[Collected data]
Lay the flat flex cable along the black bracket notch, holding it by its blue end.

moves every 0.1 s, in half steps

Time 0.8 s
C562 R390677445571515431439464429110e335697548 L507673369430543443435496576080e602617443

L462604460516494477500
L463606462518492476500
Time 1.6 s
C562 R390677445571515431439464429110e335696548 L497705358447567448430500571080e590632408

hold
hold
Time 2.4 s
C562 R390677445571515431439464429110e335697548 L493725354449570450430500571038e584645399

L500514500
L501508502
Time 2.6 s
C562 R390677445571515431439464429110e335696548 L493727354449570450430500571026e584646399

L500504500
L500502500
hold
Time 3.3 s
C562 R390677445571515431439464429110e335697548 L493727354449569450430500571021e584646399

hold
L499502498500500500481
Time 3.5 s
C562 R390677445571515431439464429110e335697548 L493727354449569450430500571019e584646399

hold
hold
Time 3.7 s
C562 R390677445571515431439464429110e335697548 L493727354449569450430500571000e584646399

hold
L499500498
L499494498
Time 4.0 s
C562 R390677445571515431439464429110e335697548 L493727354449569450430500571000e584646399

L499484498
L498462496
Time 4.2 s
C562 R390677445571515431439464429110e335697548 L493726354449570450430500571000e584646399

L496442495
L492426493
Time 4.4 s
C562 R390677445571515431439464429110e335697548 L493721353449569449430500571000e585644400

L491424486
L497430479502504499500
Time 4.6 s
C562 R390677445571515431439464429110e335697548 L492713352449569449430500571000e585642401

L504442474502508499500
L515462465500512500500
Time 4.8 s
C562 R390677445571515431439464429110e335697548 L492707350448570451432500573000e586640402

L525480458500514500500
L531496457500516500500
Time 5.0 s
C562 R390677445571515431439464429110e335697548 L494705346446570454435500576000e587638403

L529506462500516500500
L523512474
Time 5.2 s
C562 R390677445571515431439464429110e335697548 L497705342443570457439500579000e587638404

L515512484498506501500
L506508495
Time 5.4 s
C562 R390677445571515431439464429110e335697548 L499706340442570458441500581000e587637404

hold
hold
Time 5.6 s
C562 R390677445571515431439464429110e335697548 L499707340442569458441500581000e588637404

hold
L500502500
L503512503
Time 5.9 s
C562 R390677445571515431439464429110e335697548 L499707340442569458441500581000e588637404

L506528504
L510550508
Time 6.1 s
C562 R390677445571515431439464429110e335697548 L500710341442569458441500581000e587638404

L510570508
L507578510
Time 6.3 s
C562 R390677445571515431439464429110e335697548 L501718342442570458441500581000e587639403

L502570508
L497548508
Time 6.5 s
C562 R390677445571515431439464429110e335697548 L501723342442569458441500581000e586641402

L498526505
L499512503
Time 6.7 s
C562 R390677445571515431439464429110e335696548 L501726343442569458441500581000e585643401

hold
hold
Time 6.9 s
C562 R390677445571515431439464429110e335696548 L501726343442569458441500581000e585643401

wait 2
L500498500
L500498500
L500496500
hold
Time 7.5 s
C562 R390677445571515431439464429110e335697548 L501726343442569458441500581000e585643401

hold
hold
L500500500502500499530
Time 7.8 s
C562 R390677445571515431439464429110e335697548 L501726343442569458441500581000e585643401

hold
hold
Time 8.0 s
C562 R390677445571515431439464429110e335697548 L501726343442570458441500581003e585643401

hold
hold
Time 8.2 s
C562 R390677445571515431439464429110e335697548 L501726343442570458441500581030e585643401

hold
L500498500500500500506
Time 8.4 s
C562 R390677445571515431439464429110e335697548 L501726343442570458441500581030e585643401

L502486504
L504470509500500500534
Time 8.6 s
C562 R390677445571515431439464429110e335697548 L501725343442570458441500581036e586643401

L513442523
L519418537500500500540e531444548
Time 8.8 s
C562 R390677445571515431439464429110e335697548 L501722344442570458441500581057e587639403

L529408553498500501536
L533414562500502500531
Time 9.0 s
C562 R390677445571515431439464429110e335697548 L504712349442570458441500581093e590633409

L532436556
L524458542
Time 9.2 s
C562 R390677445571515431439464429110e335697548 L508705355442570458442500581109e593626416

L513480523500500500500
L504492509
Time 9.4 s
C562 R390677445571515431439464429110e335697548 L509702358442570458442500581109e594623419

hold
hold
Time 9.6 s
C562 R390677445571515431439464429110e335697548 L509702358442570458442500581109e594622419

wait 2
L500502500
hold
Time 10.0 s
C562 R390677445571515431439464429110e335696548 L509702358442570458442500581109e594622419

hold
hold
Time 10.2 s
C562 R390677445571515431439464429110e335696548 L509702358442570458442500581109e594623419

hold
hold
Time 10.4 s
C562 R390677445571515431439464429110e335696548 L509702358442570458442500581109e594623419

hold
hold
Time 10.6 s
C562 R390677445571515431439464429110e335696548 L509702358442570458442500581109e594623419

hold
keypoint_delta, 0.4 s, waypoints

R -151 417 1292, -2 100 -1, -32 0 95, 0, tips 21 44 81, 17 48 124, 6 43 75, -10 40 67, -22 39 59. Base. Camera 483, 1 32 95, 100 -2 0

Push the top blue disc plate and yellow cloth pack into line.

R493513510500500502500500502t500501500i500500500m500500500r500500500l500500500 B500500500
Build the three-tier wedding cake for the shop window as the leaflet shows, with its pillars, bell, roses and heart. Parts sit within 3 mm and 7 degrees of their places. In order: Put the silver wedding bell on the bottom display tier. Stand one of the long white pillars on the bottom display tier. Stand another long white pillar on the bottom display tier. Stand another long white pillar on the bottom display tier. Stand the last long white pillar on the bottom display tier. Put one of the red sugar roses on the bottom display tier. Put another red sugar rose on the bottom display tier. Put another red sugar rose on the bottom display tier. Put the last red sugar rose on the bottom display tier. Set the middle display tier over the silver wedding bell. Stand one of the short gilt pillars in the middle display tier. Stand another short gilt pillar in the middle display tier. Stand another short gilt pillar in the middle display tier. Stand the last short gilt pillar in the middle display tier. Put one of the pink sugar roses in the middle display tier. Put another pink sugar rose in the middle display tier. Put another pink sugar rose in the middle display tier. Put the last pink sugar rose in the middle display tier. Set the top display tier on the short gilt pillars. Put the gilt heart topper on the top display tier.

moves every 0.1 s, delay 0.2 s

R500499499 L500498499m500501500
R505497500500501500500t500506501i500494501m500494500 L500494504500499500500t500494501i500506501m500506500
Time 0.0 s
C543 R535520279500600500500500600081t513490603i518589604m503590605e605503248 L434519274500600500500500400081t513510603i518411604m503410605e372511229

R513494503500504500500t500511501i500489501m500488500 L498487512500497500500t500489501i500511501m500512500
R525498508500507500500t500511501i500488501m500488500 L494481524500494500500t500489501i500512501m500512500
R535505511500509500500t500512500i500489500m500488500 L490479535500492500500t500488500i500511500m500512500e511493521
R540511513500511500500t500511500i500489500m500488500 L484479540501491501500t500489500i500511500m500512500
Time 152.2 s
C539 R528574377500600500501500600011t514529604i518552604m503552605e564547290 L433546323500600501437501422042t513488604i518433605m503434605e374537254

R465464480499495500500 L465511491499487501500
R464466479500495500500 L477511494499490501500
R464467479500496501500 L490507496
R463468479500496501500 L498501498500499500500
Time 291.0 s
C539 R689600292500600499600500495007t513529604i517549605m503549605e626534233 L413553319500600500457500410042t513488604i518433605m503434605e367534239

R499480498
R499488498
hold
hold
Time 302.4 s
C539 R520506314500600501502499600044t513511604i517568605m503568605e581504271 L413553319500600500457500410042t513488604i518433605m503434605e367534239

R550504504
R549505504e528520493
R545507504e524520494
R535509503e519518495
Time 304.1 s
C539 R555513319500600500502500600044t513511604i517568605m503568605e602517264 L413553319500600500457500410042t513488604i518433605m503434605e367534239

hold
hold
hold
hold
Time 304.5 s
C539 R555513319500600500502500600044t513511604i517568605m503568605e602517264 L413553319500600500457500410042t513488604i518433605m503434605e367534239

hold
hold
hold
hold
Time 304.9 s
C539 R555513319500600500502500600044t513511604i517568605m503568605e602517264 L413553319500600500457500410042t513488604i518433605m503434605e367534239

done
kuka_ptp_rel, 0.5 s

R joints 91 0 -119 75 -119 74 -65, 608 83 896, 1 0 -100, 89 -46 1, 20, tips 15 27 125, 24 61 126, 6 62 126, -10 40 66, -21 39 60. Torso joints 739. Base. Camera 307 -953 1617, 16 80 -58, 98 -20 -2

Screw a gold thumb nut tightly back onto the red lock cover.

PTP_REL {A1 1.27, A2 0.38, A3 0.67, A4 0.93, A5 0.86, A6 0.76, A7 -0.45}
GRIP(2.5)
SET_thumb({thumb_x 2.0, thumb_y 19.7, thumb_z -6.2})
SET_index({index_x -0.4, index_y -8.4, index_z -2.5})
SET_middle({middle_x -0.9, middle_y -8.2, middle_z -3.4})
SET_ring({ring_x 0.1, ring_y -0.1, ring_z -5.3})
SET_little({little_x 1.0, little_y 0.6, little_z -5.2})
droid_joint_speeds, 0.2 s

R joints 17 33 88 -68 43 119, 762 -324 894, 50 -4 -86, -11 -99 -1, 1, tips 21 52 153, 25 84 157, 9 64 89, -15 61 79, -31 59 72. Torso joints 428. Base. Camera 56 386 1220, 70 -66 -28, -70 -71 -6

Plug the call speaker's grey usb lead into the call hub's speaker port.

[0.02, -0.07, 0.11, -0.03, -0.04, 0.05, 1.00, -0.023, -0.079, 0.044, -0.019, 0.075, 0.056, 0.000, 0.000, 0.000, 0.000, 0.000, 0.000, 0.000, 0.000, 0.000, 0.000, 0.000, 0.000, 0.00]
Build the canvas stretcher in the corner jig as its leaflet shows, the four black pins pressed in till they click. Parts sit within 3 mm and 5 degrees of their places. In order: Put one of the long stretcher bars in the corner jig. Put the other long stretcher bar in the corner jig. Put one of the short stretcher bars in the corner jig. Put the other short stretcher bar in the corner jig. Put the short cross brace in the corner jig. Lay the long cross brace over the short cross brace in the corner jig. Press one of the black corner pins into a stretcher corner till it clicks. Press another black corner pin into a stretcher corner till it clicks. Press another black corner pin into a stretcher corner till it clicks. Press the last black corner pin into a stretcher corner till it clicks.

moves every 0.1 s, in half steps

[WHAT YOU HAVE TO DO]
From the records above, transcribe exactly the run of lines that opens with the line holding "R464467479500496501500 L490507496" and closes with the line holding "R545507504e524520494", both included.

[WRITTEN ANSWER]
R464467479500496501500 L490507496
R463468479500496501500 L498501498500499500500
Time 291.0 s
C539 R689600292500600499600500495007t513529604i517549605m503549605e626534233 L413553319500600500457500410042t513488604i518433605m503434605e367534239

R499480498
R499488498
hold
hold
Time 302.4 s
C539 R520506314500600501502499600044t513511604i517568605m503568605e581504271 L413553319500600500457500410042t513488604i518433605m503434605e367534239

R550504504
R549505504e528520493
R545507504e524520494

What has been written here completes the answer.